Un dossier lourd de victimes
En février dernier, le directeur exécutif d’Amnesty International Sénégal, Seydi Gassama, avait mis en garde le président Bassirou Diomaye Faye contre un soutien à cette candidature. Il estimait qu’une telle décision trahirait la mémoire de « plus de 65 Sénégalais tués » durant l’ère Macky Sall, dont quatre personnes mortes lors des manifestations contre le report de l’élection présidentielle de 2024.
L’ancien chef de l’État a, pour sa part, rejeté toute responsabilité directe dans les meurtres qui lui sont imputés. Lors d’une rencontre avec la société civile à New York en avril 2026, Macky Sall a déclaré que « s’il y a des gens qui veulent revenir sur les faits, il y a des moyens : il faut abroger la loi d’amnistie pour savoir qui est qui et qui a fait quoi ».
L’accusation d’Amnesty International fait écho à d’autres voix critiques.
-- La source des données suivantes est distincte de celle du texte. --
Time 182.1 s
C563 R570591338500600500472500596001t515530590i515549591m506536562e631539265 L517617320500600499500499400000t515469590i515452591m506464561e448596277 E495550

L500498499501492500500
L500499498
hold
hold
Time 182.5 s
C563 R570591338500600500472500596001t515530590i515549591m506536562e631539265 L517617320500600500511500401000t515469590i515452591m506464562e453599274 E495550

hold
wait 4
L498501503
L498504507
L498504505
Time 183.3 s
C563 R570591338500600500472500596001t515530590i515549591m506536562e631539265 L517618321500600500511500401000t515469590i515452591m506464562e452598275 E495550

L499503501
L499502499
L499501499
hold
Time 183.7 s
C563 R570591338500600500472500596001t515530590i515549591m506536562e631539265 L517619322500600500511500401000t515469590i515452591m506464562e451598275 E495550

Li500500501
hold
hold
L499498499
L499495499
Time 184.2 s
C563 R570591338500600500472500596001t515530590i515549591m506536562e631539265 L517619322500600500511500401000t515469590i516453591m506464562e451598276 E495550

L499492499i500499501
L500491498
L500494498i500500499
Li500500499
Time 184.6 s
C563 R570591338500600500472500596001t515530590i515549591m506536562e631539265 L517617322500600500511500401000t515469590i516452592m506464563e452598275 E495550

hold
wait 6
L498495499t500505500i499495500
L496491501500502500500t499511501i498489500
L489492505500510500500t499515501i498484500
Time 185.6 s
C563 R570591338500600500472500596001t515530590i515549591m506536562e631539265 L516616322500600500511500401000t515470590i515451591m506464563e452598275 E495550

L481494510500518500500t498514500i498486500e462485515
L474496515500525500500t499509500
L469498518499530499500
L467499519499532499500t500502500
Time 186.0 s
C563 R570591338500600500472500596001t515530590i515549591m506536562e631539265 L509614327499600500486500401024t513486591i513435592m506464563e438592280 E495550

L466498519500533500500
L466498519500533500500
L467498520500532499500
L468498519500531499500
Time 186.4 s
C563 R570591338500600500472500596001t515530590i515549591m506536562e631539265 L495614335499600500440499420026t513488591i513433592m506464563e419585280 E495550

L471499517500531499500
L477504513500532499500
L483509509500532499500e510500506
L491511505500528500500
En mars, le député Guy Marius Sagna avait chargé l’ex-président, l’accusant d’avoir « assassiné près de 100 Sénégalais » et « emprisonné plus de 2 000 prisonniers politiques ». Des déclarations qui alourdissent un passif que l’ONG dénonce aujourd’hui comme étant couvert par l’État.
Selon Leral, Seydi Gassama avait prévenu : soutenir Macky Sall à l’ONU serait une « trahison » de la mémoire des victimes.